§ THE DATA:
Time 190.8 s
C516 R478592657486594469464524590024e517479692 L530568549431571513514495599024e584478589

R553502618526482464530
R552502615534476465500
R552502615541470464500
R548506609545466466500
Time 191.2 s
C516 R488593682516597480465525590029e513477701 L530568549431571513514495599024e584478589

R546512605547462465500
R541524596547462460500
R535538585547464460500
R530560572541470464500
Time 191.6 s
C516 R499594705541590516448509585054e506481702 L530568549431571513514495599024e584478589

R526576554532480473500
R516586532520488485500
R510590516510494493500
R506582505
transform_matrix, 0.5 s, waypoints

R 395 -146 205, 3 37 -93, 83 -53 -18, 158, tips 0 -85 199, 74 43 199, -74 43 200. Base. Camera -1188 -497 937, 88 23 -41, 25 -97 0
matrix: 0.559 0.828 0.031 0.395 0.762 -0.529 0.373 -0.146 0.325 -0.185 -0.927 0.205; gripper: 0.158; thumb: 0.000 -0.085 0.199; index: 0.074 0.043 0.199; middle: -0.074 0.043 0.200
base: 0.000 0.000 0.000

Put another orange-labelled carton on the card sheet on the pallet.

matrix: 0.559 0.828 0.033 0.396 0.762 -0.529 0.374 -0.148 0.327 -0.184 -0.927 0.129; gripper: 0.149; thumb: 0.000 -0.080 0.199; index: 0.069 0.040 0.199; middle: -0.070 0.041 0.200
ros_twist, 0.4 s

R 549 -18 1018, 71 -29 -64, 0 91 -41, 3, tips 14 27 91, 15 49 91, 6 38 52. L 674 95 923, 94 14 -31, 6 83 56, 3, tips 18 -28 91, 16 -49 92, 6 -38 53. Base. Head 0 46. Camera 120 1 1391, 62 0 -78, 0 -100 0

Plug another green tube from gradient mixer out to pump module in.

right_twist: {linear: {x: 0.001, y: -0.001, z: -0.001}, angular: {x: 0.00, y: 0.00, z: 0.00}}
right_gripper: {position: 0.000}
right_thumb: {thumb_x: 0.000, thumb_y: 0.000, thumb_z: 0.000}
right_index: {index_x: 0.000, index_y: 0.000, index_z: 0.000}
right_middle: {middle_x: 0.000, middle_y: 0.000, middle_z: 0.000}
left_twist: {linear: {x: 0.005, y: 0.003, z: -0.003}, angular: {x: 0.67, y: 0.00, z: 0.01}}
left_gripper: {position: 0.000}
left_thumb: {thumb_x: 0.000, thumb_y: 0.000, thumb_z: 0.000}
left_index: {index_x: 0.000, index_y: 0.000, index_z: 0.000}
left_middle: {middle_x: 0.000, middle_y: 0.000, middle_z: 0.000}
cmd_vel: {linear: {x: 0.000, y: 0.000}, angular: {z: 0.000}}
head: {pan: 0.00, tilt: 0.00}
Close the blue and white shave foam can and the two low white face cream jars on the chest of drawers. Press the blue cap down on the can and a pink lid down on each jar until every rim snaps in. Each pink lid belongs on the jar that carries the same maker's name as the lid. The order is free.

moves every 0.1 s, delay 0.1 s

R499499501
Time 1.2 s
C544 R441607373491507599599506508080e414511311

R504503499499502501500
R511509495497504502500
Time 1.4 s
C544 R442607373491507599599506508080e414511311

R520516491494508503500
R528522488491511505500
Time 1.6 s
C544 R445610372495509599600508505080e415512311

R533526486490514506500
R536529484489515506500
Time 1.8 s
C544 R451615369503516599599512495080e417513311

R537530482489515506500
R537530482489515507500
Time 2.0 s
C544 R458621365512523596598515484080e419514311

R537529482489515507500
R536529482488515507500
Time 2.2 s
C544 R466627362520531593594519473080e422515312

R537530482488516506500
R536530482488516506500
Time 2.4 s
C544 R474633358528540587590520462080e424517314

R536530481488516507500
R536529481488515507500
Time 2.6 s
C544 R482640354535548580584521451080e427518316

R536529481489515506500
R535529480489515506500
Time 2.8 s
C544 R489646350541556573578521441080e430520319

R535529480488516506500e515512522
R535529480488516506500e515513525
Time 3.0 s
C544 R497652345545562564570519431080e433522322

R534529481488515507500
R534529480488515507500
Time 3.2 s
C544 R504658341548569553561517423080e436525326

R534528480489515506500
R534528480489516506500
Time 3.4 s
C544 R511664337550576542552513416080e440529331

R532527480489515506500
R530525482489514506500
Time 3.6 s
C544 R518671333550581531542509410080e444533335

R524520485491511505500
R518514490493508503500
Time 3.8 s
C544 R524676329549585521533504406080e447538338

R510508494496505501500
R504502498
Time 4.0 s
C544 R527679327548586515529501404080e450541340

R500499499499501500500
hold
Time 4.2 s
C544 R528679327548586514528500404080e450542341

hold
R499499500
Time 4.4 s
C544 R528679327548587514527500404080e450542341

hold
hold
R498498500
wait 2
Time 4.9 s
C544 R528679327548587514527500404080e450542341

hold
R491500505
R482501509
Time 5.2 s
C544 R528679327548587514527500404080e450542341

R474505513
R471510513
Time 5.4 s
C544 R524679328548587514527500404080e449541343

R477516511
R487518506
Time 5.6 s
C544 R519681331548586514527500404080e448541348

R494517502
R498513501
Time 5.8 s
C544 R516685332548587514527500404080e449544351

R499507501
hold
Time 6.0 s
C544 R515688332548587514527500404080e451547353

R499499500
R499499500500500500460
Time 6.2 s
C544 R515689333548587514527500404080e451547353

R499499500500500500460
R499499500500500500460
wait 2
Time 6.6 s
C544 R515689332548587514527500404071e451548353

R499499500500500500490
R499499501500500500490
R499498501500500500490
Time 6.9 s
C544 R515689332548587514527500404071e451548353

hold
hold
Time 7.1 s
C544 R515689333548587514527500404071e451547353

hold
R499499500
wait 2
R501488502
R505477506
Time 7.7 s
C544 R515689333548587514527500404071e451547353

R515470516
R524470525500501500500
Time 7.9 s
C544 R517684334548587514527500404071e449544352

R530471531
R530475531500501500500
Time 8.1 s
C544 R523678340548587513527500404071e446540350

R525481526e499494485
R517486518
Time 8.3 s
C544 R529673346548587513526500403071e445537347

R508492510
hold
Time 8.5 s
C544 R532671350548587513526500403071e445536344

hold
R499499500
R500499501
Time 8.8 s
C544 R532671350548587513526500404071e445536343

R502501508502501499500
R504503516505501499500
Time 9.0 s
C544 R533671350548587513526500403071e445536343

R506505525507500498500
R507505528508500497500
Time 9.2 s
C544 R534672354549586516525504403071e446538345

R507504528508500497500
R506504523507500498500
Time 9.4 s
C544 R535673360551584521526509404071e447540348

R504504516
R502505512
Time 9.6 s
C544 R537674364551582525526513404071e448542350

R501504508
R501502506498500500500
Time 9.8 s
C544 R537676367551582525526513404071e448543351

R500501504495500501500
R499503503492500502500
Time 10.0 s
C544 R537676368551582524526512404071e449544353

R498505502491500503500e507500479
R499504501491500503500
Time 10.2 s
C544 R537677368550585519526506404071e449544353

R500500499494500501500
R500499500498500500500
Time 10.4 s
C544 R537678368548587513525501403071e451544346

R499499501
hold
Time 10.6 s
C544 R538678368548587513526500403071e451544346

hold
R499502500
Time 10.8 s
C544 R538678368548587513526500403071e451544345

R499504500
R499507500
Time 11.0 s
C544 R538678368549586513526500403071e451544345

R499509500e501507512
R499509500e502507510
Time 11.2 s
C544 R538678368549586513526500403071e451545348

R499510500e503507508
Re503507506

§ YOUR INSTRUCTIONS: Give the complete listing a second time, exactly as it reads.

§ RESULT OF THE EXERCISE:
Time 190.8 s
C516 R478592657486594469464524590024e517479692 L530568549431571513514495599024e584478589

R553502618526482464530
R552502615534476465500
R552502615541470464500
R548506609545466466500
Time 191.2 s
C516 R488593682516597480465525590029e513477701 L530568549431571513514495599024e584478589

R546512605547462465500
R541524596547462460500
R535538585547464460500
R530560572541470464500
Time 191.6 s
C516 R499594705541590516448509585054e506481702 L530568549431571513514495599024e584478589

R526576554532480473500
R516586532520488485500
R510590516510494493500
R506582505
transform_matrix, 0.5 s, waypoints

R 395 -146 205, 3 37 -93, 83 -53 -18, 158, tips 0 -85 199, 74 43 199, -74 43 200. Base. Camera -1188 -497 937, 88 23 -41, 25 -97 0
matrix: 0.559 0.828 0.031 0.395 0.762 -0.529 0.373 -0.146 0.325 -0.185 -0.927 0.205; gripper: 0.158; thumb: 0.000 -0.085 0.199; index: 0.074 0.043 0.199; middle: -0.074 0.043 0.200
base: 0.000 0.000 0.000

Put another orange-labelled carton on the card sheet on the pallet.

matrix: 0.559 0.828 0.033 0.396 0.762 -0.529 0.374 -0.148 0.327 -0.184 -0.927 0.129; gripper: 0.149; thumb: 0.000 -0.080 0.199; index: 0.069 0.040 0.199; middle: -0.070 0.041 0.200
ros_twist, 0.4 s

R 549 -18 1018, 71 -29 -64, 0 91 -41, 3, tips 14 27 91, 15 49 91, 6 38 52. L 674 95 923, 94 14 -31, 6 83 56, 3, tips 18 -28 91, 16 -49 92, 6 -38 53. Base. Head 0 46. Camera 120 1 1391, 62 0 -78, 0 -100 0

Plug another green tube from gradient mixer out to pump module in.

right_twist: {linear: {x: 0.001, y: -0.001, z: -0.001}, angular: {x: 0.00, y: 0.00, z: 0.00}}
right_gripper: {position: 0.000}
right_thumb: {thumb_x: 0.000, thumb_y: 0.000, thumb_z: 0.000}
right_index: {index_x: 0.000, index_y: 0.000, index_z: 0.000}
right_middle: {middle_x: 0.000, middle_y: 0.000, middle_z: 0.000}
left_twist: {linear: {x: 0.005, y: 0.003, z: -0.003}, angular: {x: 0.67, y: 0.00, z: 0.01}}
left_gripper: {position: 0.000}
left_thumb: {thumb_x: 0.000, thumb_y: 0.000, thumb_z: 0.000}
left_index: {index_x: 0.000, index_y: 0.000, index_z: 0.000}
left_middle: {middle_x: 0.000, middle_y: 0.000, middle_z: 0.000}
cmd_vel: {linear: {x: 0.000, y: 0.000}, angular: {z: 0.000}}
head: {pan: 0.00, tilt: 0.00}
Close the blue and white shave foam can and the two low white face cream jars on the chest of drawers. Press the blue cap down on the can and a pink lid down on each jar until every rim snaps in. Each pink lid belongs on the jar that carries the same maker's name as the lid. The order is free.

moves every 0.1 s, delay 0.1 s

R499499501
Time 1.2 s
C544 R441607373491507599599506508080e414511311

R504503499499502501500
R511509495497504502500
Time 1.4 s
C544 R442607373491507599599506508080e414511311

R520516491494508503500
R528522488491511505500
Time 1.6 s
C544 R445610372495509599600508505080e415512311

R533526486490514506500
R536529484489515506500
Time 1.8 s
C544 R451615369503516599599512495080e417513311

R537530482489515506500
R537530482489515507500
Time 2.0 s
C544 R458621365512523596598515484080e419514311

R537529482489515507500
R536529482488515507500
Time 2.2 s
C544 R466627362520531593594519473080e422515312

R537530482488516506500
R536530482488516506500
Time 2.4 s
C544 R474633358528540587590520462080e424517314

R536530481488516507500
R536529481488515507500
Time 2.6 s
C544 R482640354535548580584521451080e427518316

R536529481489515506500
R535529480489515506500
Time 2.8 s
C544 R489646350541556573578521441080e430520319

R535529480488516506500e515512522
R535529480488516506500e515513525
Time 3.0 s
C544 R497652345545562564570519431080e433522322

R534529481488515507500
R534529480488515507500
Time 3.2 s
C544 R504658341548569553561517423080e436525326

R534528480489515506500
R534528480489516506500
Time 3.4 s
C544 R511664337550576542552513416080e440529331

R532527480489515506500
R530525482489514506500
Time 3.6 s
C544 R518671333550581531542509410080e444533335

R524520485491511505500
R518514490493508503500
Time 3.8 s
C544 R524676329549585521533504406080e447538338

R510508494496505501500
R504502498
Time 4.0 s
C544 R527679327548586515529501404080e450541340

R500499499499501500500
hold
Time 4.2 s
C544 R528679327548586514528500404080e450542341

hold
R499499500
Time 4.4 s
C544 R528679327548587514527500404080e450542341

hold
hold
R498498500
wait 2
Time 4.9 s
C544 R528679327548587514527500404080e450542341

hold
R491500505
R482501509
Time 5.2 s
C544 R528679327548587514527500404080e450542341

R474505513
R471510513
Time 5.4 s
C544 R524679328548587514527500404080e449541343

R477516511
R487518506
Time 5.6 s
C544 R519681331548586514527500404080e448541348

R494517502
R498513501
Time 5.8 s
C544 R516685332548587514527500404080e449544351

R499507501
hold
Time 6.0 s
C544 R515688332548587514527500404080e451547353

R499499500
R499499500500500500460
Time 6.2 s
C544 R515689333548587514527500404080e451547353

R499499500500500500460
R499499500500500500460
wait 2
Time 6.6 s
C544 R515689332548587514527500404071e451548353

R499499500500500500490
R499499501500500500490
R499498501500500500490
Time 6.9 s
C544 R515689332548587514527500404071e451548353

hold
hold
Time 7.1 s
C544 R515689333548587514527500404071e451547353

hold
R499499500
wait 2
R501488502
R505477506
Time 7.7 s
C544 R515689333548587514527500404071e451547353

R515470516
R524470525500501500500
Time 7.9 s
C544 R517684334548587514527500404071e449544352

R530471531
R530475531500501500500
Time 8.1 s
C544 R523678340548587513527500404071e446540350

R525481526e499494485
R517486518
Time 8.3 s
C544 R529673346548587513526500403071e445537347

R508492510
hold
Time 8.5 s
C544 R532671350548587513526500403071e445536344

hold
R499499500
R500499501
Time 8.8 s
C544 R532671350548587513526500404071e445536343

R502501508502501499500
R504503516505501499500
Time 9.0 s
C544 R533671350548587513526500403071e445536343

R506505525507500498500
R507505528508500497500
Time 9.2 s
C544 R534672354549586516525504403071e446538345

R507504528508500497500
R506504523507500498500
Time 9.4 s
C544 R535673360551584521526509404071e447540348

R504504516
R502505512
Time 9.6 s
C544 R537674364551582525526513404071e448542350

R501504508
R501502506498500500500
Time 9.8 s
C544 R537676367551582525526513404071e448543351

R500501504495500501500
R499503503492500502500
Time 10.0 s
C544 R537676368551582524526512404071e449544353

R498505502491500503500e507500479
R499504501491500503500
Time 10.2 s
C544 R537677368550585519526506404071e449544353

R500500499494500501500
R500499500498500500500
Time 10.4 s
C544 R537678368548587513525501403071e451544346

R499499501
hold
Time 10.6 s
C544 R538678368548587513526500403071e451544346

hold
R499502500
Time 10.8 s
C544 R538678368548587513526500403071e451544345

R499504500
R499507500
Time 11.0 s
C544 R538678368549586513526500403071e451544345

R499509500e501507512
R499509500e502507510
Time 11.2 s
C544 R538678368549586513526500403071e451545348

R499510500e503507508
Re503507506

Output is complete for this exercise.